Phạm Gia Hưng

Personal information
- Full name: Phạm Gia Hưng
- Date of birth: 26 April 2000 (age 26)
- Place of birth: Đắk Lắk, Vietnam
- Height: 1.81 m (5 ft 11 in)
- Position: Striker

Team information
- Current team: Ninh Bình
- Number: 18

Youth career
- –2016: PVF
- 2016–2020: Đắk Lắk

Senior career*
- Years: Team / Apps / (Gls)
- 2020–2022: Đắk Lắk / 23 / (5)
- 2020: → Kon Tum (loan) / 11 / (4)
- 2023–2024: Công An Hà Nội / 9 / (0)
- 2023: → PVF-CAND (loan) / 4 / (0)
- 2025–: Ninh Bình / 36 / (11)

International career^{‡}
- 2025–: Vietnam / 6 / (0)

= Phạm Gia Hưng =

Vietnamese footballer

Phạm Gia Hưng (born 26 April 2000) is a Vietnamese professional footballer who is a striker for V.League 1 club Ninh Bình and the Vietnam national team.

== Club career==
Gia Hưng was born in Đắk Lắk. He made his senior debut with Kon Tum at the 2020 Vietnamese Second League. He then returned to Đắk Lắk and played two seasons in the V.League 2.
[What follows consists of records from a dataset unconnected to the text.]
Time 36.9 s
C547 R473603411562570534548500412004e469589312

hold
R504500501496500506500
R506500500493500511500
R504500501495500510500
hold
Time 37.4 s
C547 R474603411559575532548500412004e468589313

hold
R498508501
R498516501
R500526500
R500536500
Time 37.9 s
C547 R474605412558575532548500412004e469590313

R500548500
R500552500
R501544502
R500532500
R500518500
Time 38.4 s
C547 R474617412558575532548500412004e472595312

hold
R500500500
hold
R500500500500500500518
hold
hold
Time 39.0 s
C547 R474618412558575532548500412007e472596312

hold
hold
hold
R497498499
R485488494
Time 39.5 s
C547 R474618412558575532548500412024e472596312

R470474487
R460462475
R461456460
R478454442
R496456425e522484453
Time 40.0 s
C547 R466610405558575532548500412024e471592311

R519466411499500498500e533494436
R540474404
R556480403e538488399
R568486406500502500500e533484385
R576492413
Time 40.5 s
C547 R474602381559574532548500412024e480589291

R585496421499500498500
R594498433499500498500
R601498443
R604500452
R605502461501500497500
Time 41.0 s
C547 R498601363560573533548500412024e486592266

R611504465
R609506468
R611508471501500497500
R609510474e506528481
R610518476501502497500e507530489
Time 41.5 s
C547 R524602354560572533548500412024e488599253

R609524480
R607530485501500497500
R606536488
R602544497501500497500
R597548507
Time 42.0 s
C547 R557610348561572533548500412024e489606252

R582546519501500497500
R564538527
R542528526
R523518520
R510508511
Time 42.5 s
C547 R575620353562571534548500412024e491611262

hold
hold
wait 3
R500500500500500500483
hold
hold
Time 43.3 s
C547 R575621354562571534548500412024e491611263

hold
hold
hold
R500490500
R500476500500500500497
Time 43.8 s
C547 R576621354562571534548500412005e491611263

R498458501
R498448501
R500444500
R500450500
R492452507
In January 2023, Gia Hưng moved to newly promoted V.League 1 club Công An Hà Nội. He scored in his V.League 1 debut in a 3–1 win against Khánh Hòa on 2 April 2023. Three months after, in July 2023, he was loaned to V.League 2 club PVF-CAND.

In September 2024, Gia Hưng was transferred to Phù Đổng Ninh Bình in the V.League 2. He finished as the third best goalscorer in the 2024–25 V.League 2 with 6 goals, as Phù Đổng Ninh Bình eventually won the league.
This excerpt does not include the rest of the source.